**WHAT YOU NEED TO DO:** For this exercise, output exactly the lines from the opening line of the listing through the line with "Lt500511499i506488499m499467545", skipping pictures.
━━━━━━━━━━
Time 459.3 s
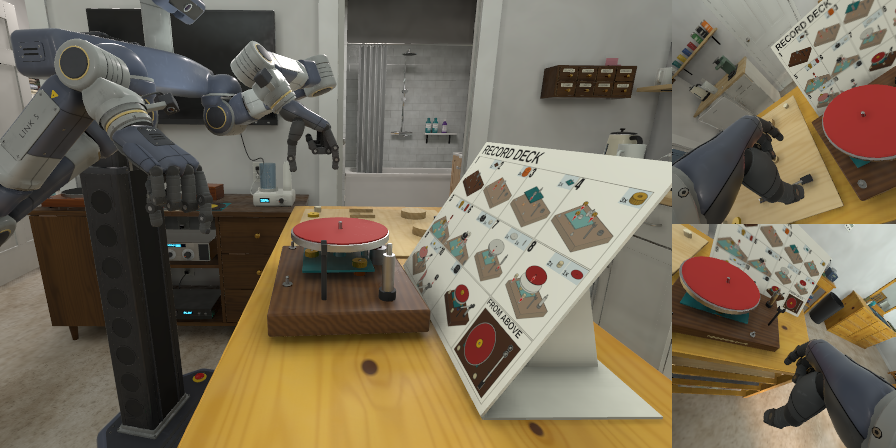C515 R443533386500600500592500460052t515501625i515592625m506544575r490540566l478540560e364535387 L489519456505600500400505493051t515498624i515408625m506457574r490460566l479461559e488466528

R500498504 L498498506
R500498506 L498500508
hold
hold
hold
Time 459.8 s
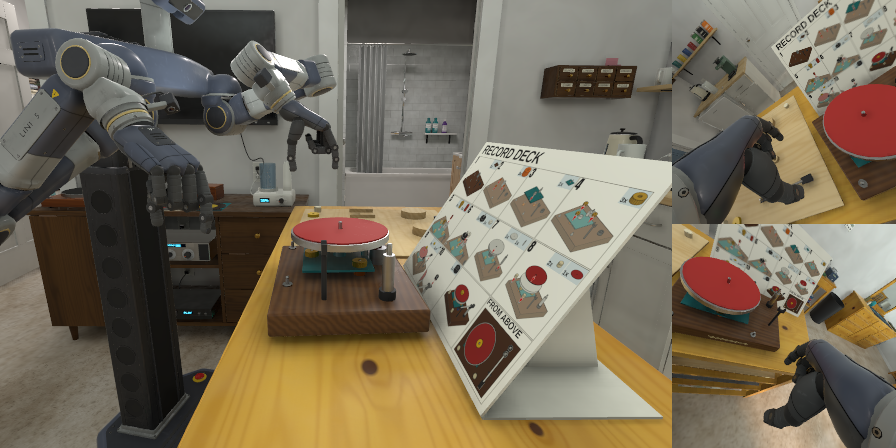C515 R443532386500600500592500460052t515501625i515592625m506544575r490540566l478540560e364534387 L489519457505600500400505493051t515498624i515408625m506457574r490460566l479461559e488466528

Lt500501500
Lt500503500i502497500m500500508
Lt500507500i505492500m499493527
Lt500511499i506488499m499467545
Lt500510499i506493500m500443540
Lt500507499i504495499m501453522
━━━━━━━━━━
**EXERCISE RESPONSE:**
Time 459.3 s
C515 R443533386500600500592500460052t515501625i515592625m506544575r490540566l478540560e364535387 L489519456505600500400505493051t515498624i515408625m506457574r490460566l479461559e488466528

R500498504 L498498506
R500498506 L498500508
hold
hold
hold
Time 459.8 s
C515 R443532386500600500592500460052t515501625i515592625m506544575r490540566l478540560e364534387 L489519457505600500400505493051t515498624i515408625m506457574r490460566l479461559e488466528

Lt500501500
Lt500503500i502497500m500500508
Lt500507500i505492500m499493527
Lt500511499i506488499m499467545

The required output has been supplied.